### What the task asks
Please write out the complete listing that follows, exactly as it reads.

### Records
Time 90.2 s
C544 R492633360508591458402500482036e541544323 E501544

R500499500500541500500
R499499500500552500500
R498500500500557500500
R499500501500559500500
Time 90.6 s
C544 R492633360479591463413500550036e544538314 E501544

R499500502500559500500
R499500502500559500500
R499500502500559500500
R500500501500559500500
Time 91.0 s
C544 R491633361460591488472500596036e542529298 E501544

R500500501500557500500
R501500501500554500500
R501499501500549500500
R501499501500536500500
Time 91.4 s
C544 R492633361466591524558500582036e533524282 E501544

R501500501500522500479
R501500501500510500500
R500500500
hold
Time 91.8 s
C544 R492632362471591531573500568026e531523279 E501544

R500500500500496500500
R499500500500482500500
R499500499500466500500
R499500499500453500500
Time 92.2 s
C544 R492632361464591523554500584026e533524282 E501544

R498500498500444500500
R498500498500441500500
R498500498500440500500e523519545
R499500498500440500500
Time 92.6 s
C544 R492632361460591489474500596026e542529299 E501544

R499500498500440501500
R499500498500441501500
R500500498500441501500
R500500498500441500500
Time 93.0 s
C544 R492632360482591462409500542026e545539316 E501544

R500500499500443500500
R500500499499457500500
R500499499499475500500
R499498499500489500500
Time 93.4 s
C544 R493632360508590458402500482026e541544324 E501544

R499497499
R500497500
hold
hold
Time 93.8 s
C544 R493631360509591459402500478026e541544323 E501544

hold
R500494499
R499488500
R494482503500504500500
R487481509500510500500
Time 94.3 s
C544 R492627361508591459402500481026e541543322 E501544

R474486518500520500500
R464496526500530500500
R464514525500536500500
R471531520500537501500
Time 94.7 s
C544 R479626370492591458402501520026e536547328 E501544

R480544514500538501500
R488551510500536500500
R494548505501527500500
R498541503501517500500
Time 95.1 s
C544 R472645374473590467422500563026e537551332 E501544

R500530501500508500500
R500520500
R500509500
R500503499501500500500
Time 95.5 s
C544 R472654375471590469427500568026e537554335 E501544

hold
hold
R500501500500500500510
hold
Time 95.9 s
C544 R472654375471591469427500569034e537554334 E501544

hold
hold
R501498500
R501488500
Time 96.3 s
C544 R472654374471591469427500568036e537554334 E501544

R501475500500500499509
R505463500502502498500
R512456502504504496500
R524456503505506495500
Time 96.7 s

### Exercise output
Time 90.2 s
C544 R492633360508591458402500482036e541544323 E501544

R500499500500541500500
R499499500500552500500
R498500500500557500500
R499500501500559500500
Time 90.6 s
C544 R492633360479591463413500550036e544538314 E501544

R499500502500559500500
R499500502500559500500
R499500502500559500500
R500500501500559500500
Time 91.0 s
C544 R491633361460591488472500596036e542529298 E501544

R500500501500557500500
R501500501500554500500
R501499501500549500500
R501499501500536500500
Time 91.4 s
C544 R492633361466591524558500582036e533524282 E501544

R501500501500522500479
R501500501500510500500
R500500500
hold
Time 91.8 s
C544 R492632362471591531573500568026e531523279 E501544

R500500500500496500500
R499500500500482500500
R499500499500466500500
R499500499500453500500
Time 92.2 s
C544 R492632361464591523554500584026e533524282 E501544

R498500498500444500500
R498500498500441500500
R498500498500440500500e523519545
R499500498500440500500
Time 92.6 s
C544 R492632361460591489474500596026e542529299 E501544

R499500498500440501500
R499500498500441501500
R500500498500441501500
R500500498500441500500
Time 93.0 s
C544 R492632360482591462409500542026e545539316 E501544

R500500499500443500500
R500500499499457500500
R500499499499475500500
R499498499500489500500
Time 93.4 s
C544 R493632360508590458402500482026e541544324 E501544

R499497499
R500497500
hold
hold
Time 93.8 s
C544 R493631360509591459402500478026e541544323 E501544

hold
R500494499
R499488500
R494482503500504500500
R487481509500510500500
Time 94.3 s
C544 R492627361508591459402500481026e541543322 E501544

R474486518500520500500
R464496526500530500500
R464514525500536500500
R471531520500537501500
Time 94.7 s
C544 R479626370492591458402501520026e536547328 E501544

R480544514500538501500
R488551510500536500500
R494548505501527500500
R498541503501517500500
Time 95.1 s
C544 R472645374473590467422500563026e537551332 E501544

R500530501500508500500
R500520500
R500509500
R500503499501500500500
Time 95.5 s
C544 R472654375471590469427500568026e537554335 E501544

hold
hold
R500501500500500500510
hold
Time 95.9 s
C544 R472654375471591469427500569034e537554334 E501544

hold
hold
R501498500
R501488500
Time 96.3 s
C544 R472654374471591469427500568036e537554334 E501544

R501475500500500499509
R505463500502502498500
R512456502504504496500
R524456503505506495500
Time 96.7 s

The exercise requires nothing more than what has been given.